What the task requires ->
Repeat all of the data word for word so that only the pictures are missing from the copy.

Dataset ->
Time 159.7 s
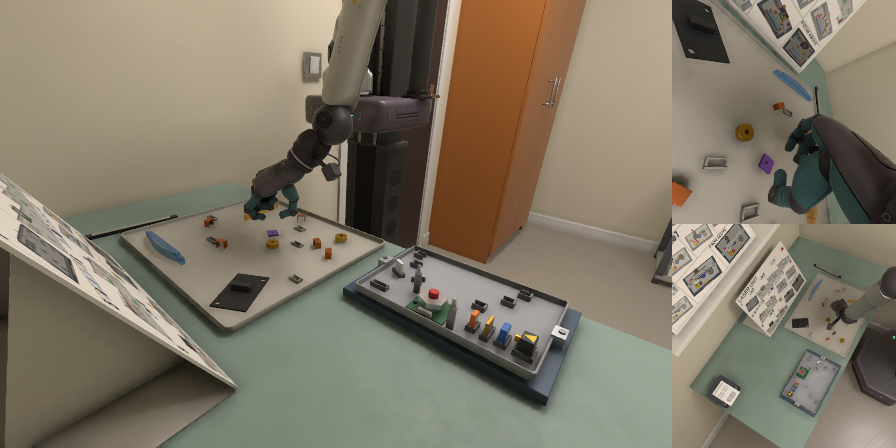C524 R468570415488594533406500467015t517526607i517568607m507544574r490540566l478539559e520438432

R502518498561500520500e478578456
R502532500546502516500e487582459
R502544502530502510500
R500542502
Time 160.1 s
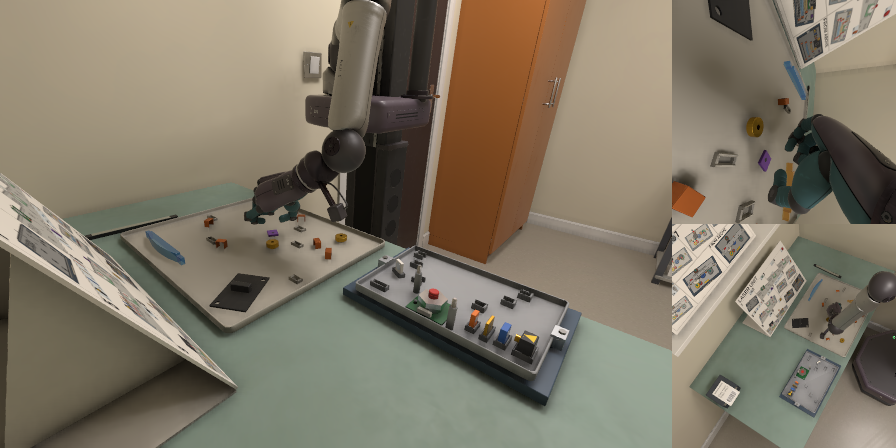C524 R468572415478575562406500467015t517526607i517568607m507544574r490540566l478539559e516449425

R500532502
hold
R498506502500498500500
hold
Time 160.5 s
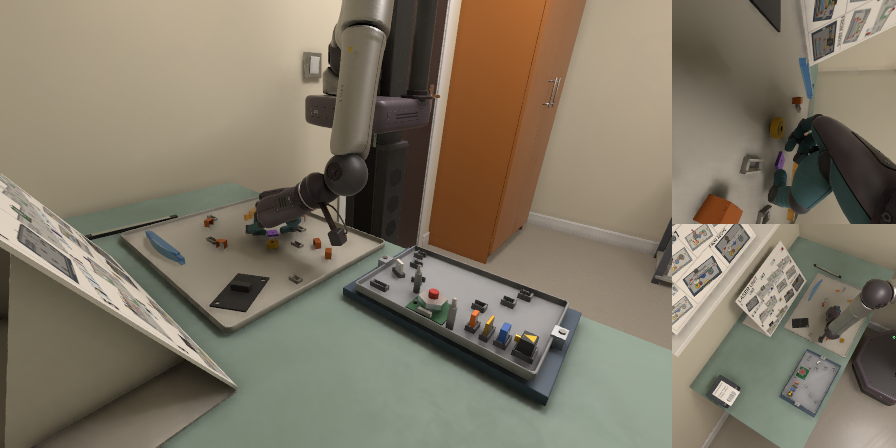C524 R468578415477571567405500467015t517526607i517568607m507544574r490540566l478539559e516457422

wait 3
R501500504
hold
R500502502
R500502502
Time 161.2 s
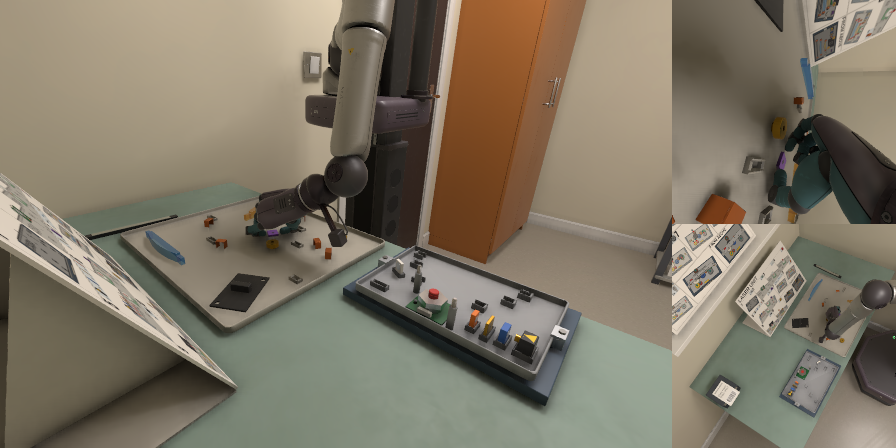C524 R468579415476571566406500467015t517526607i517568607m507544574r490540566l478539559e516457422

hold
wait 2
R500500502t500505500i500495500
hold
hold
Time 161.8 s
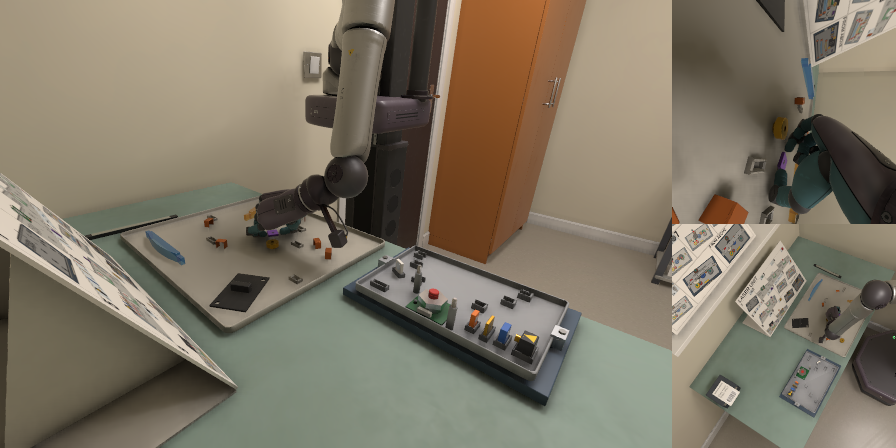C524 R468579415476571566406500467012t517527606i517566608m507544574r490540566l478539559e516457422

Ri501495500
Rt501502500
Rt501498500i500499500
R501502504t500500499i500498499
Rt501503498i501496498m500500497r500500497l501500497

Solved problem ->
Time 159.7 s
C524 R468570415488594533406500467015t517526607i517568607m507544574r490540566l478539559e520438432

R502518498561500520500e478578456
R502532500546502516500e487582459
R502544502530502510500
R500542502
Time 160.1 s
C524 R468572415478575562406500467015t517526607i517568607m507544574r490540566l478539559e516449425

R500532502
hold
R498506502500498500500
hold
Time 160.5 s
C524 R468578415477571567405500467015t517526607i517568607m507544574r490540566l478539559e516457422

wait 3
R501500504
hold
R500502502
R500502502
Time 161.2 s
C524 R468579415476571566406500467015t517526607i517568607m507544574r490540566l478539559e516457422

hold
wait 2
R500500502t500505500i500495500
hold
hold
Time 161.8 s
C524 R468579415476571566406500467012t517527606i517566608m507544574r490540566l478539559e516457422

Ri501495500
Rt501502500
Rt501498500i500499500
R501502504t500500499i500498499
Rt501503498i501496498m500500497r500500497l501500497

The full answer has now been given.